A meta-analytic framework for detection of genetic interactions.

With varying, but substantial, proportions of heritability remaining unexplained by summaries of single-SNP genetic variation, there is a demand for methods that extract maximal information from genetic association studies. One source of variation that is difficult to assess is genetic interactions. A major challenge for naive detection methods is the large number of possible combinations, with a requisite need to correct for multiple testing. Assumptions of large marginal effects, to reduce the search space, may be restrictive and miss higher order interactions with modest marginal effects.

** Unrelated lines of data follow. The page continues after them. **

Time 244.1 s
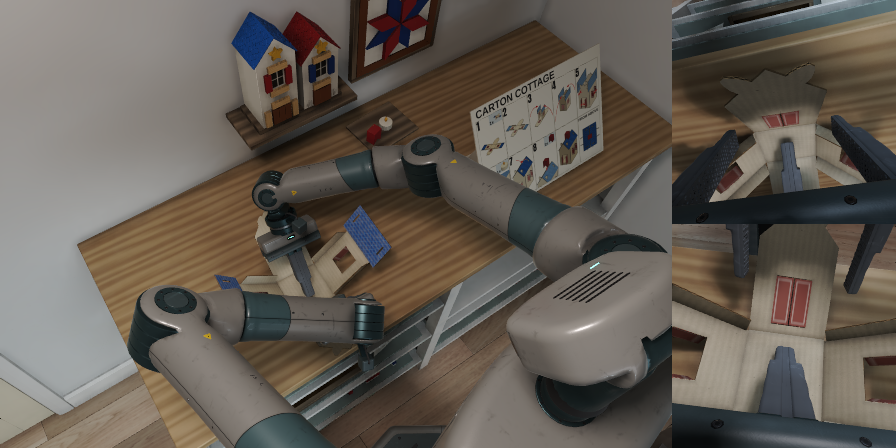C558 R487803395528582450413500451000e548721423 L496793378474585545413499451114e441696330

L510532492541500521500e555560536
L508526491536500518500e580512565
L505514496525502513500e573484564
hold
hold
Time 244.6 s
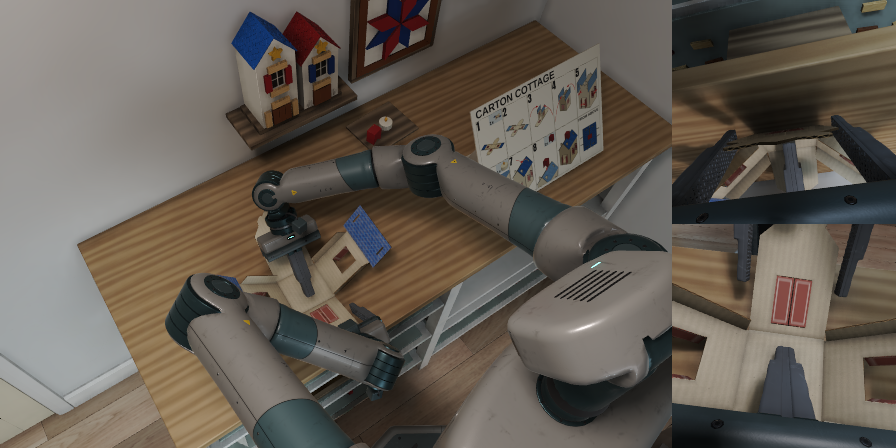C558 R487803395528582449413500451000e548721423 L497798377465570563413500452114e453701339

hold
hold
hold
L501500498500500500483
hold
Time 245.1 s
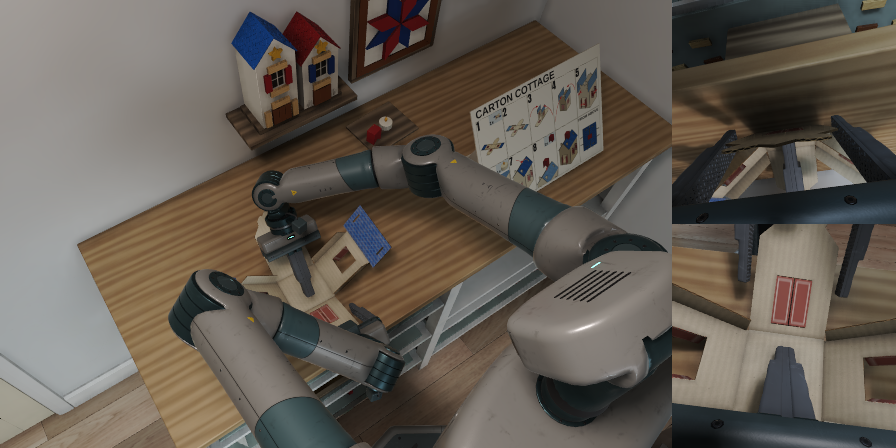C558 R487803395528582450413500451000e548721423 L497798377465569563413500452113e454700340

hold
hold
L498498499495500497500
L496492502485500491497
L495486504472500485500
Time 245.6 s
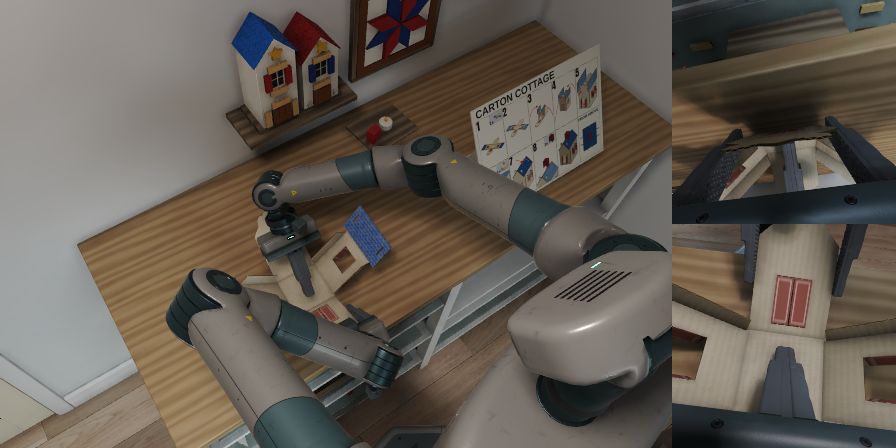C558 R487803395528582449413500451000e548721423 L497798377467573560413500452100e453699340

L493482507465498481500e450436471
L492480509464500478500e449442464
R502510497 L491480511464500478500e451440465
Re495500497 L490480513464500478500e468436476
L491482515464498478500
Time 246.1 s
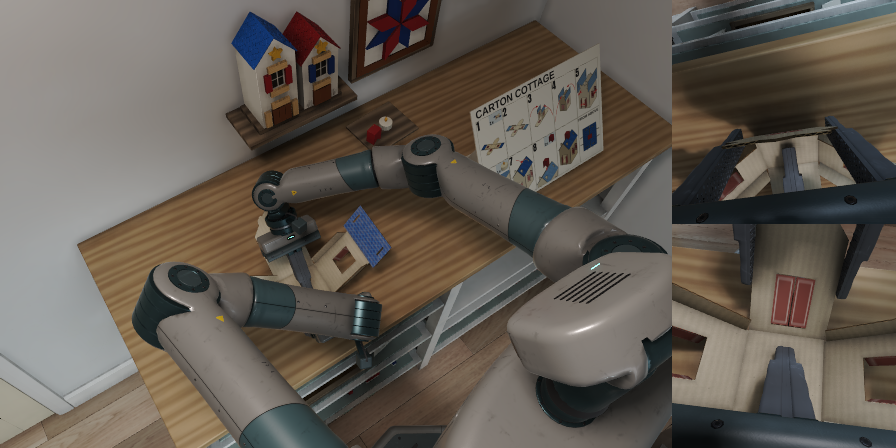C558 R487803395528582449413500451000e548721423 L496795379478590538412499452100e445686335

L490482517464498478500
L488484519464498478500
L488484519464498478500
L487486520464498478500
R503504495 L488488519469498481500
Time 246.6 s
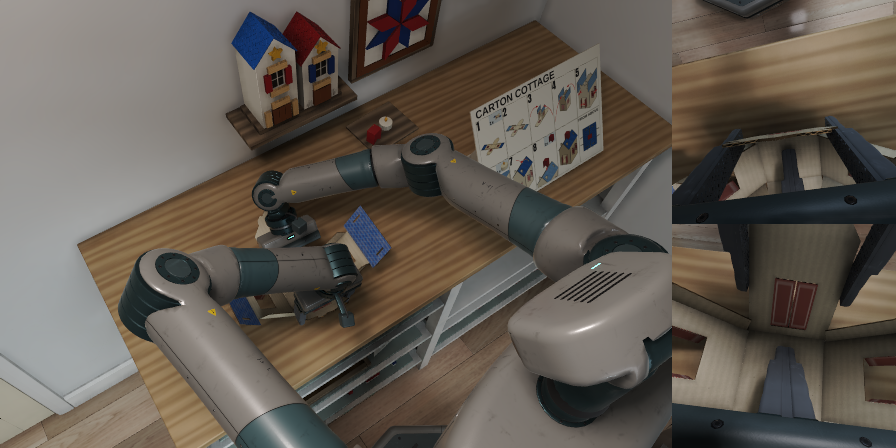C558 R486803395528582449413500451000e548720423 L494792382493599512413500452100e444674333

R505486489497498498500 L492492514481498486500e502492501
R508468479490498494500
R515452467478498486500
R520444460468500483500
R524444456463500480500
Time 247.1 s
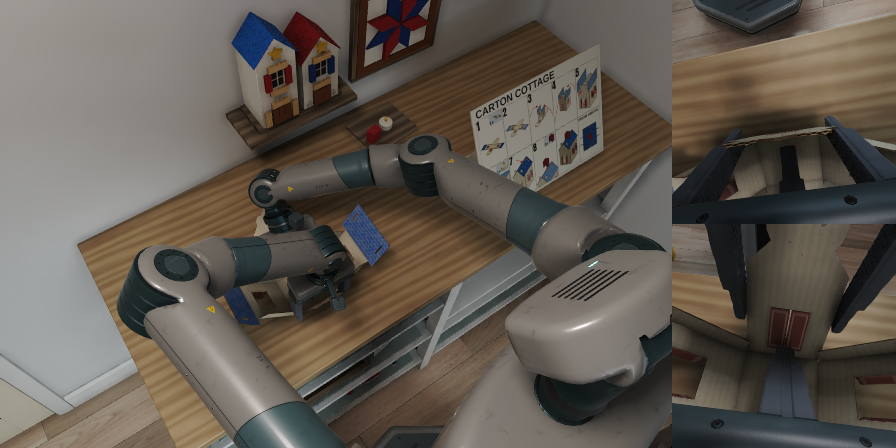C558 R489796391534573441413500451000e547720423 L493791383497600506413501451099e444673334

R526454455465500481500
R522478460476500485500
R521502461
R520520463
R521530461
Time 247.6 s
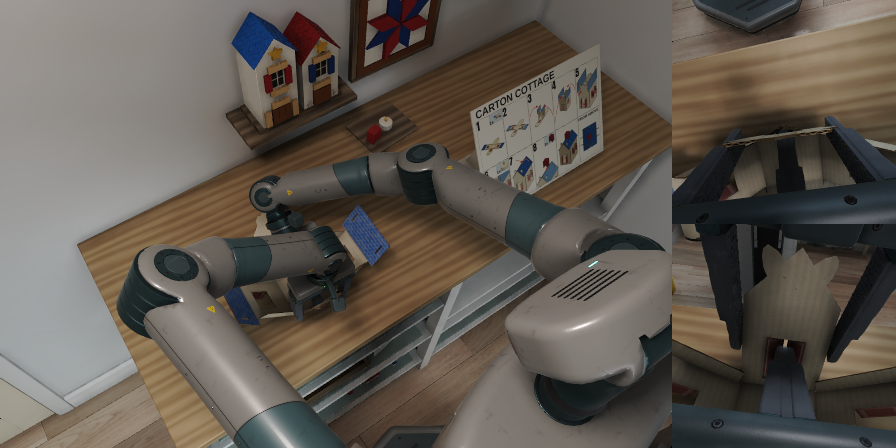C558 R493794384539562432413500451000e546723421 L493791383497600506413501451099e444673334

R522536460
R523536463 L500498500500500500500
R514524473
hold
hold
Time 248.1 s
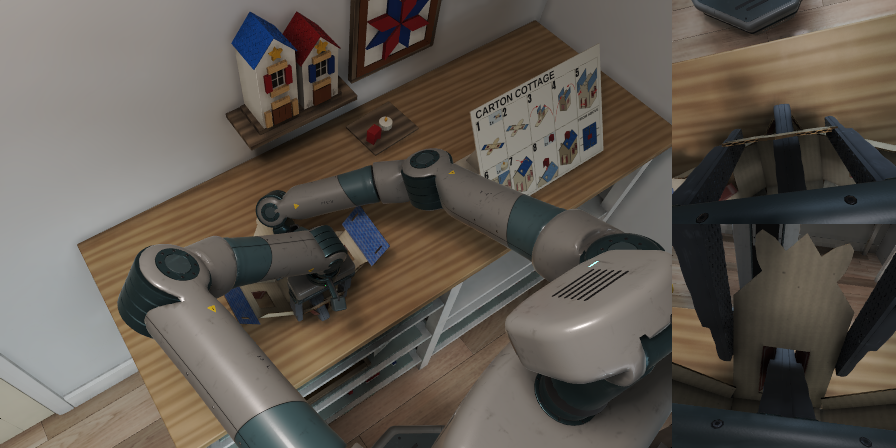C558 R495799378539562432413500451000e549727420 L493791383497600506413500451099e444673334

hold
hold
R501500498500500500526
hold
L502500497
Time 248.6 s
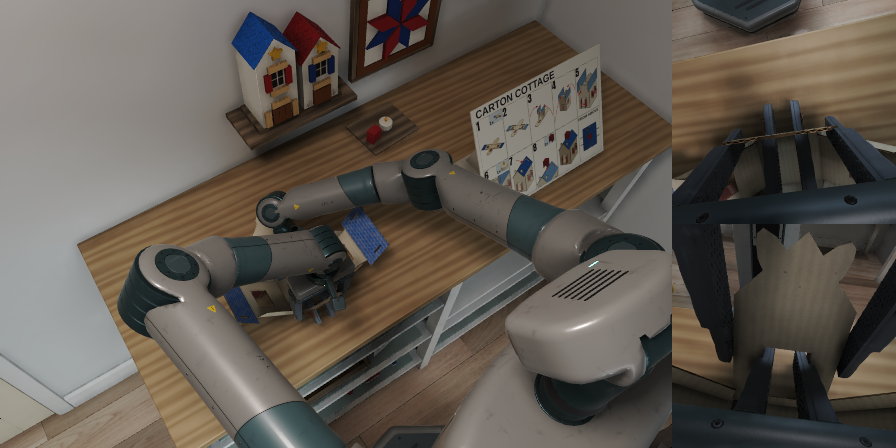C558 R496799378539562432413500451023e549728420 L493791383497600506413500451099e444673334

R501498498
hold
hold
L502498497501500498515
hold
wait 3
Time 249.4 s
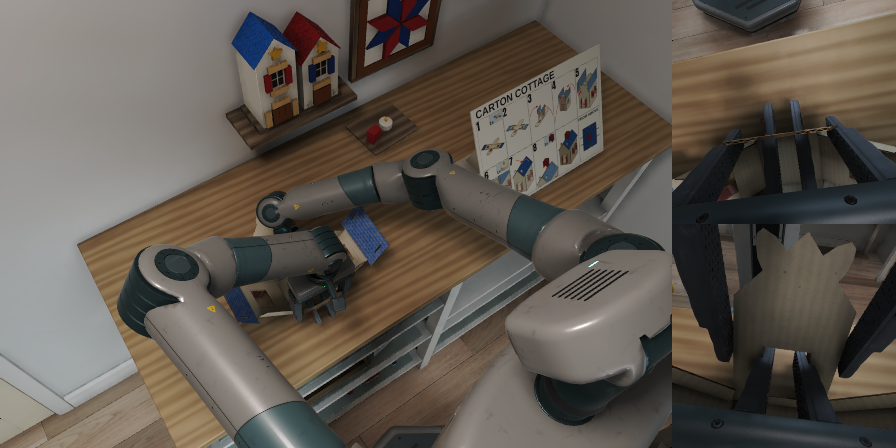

In this paper, we propose a new procedure for detecting gene-by-gene interactions through heterogeneity in estimated low-order (e.g., marginal) effect sizes by leveraging population structure, or ancestral differences, among studies in which the same phenotypes were measured. We implement this approach in a meta-analytic framework, which offers numerous advantages, such as robustness and computational efficiency, and is necessary when data-sharing limitations restrict joint analysis. We effectively apply a dimension reduction procedure that scales to allow searches for higher order interactions. For comparison to our method, which we term phylogenY-aware Effect-size Tests for Interactions (YETI), we adapt an existing method that assumes interacting loci will exhibit strong marginal effects to our meta-analytic framework. As expected, YETI excels when multiple studies are from highly differentiated populations and maintains its superiority in these conditions even when marginal effects are small. When these conditions are less extreme, the advantage of our method wanes. We assess the Type-I error and power characteristics of complementary approaches to evaluate their strengths and limitations.